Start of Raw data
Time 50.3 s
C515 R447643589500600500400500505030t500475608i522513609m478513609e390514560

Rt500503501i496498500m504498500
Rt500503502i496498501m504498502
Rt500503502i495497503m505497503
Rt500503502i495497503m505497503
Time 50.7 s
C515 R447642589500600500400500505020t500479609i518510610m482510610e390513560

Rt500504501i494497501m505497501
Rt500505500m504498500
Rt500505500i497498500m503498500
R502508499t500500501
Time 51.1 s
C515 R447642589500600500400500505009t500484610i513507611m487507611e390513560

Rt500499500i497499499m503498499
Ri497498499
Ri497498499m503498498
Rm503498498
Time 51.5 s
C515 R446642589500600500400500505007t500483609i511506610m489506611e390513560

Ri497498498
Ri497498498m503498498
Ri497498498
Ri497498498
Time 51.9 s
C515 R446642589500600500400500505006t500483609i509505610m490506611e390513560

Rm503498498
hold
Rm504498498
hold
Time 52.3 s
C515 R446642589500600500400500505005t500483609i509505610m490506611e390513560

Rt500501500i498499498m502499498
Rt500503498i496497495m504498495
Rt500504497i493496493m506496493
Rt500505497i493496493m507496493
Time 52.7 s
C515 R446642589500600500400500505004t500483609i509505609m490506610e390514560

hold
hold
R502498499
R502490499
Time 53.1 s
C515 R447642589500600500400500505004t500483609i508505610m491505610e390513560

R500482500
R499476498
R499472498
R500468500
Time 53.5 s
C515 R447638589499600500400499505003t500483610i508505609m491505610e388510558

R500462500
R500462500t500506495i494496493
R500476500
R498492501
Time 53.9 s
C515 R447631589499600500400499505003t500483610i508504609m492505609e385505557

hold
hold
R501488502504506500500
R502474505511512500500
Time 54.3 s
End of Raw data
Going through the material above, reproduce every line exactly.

Time 50.3 s
C515 R447643589500600500400500505030t500475608i522513609m478513609e390514560

Rt500503501i496498500m504498500
Rt500503502i496498501m504498502
Rt500503502i495497503m505497503
Rt500503502i495497503m505497503
Time 50.7 s
C515 R447642589500600500400500505020t500479609i518510610m482510610e390513560

Rt500504501i494497501m505497501
Rt500505500m504498500
Rt500505500i497498500m503498500
R502508499t500500501
Time 51.1 s
C515 R447642589500600500400500505009t500484610i513507611m487507611e390513560

Rt500499500i497499499m503498499
Ri497498499
Ri497498499m503498498
Rm503498498
Time 51.5 s
C515 R446642589500600500400500505007t500483609i511506610m489506611e390513560

Ri497498498
Ri497498498m503498498
Ri497498498
Ri497498498
Time 51.9 s
C515 R446642589500600500400500505006t500483609i509505610m490506611e390513560

Rm503498498
hold
Rm504498498
hold
Time 52.3 s
C515 R446642589500600500400500505005t500483609i509505610m490506611e390513560

Rt500501500i498499498m502499498
Rt500503498i496497495m504498495
Rt500504497i493496493m506496493
Rt500505497i493496493m507496493
Time 52.7 s
C515 R446642589500600500400500505004t500483609i509505609m490506610e390514560

hold
hold
R502498499
R502490499
Time 53.1 s
C515 R447642589500600500400500505004t500483609i508505610m491505610e390513560

R500482500
R499476498
R499472498
R500468500
Time 53.5 s
C515 R447638589499600500400499505003t500483610i508505609m491505610e388510558

R500462500
R500462500t500506495i494496493
R500476500
R498492501
Time 53.9 s
C515 R447631589499600500400499505003t500483610i508504609m492505609e385505557

hold
hold
R501488502504506500500
R502474505511512500500
Time 54.3 s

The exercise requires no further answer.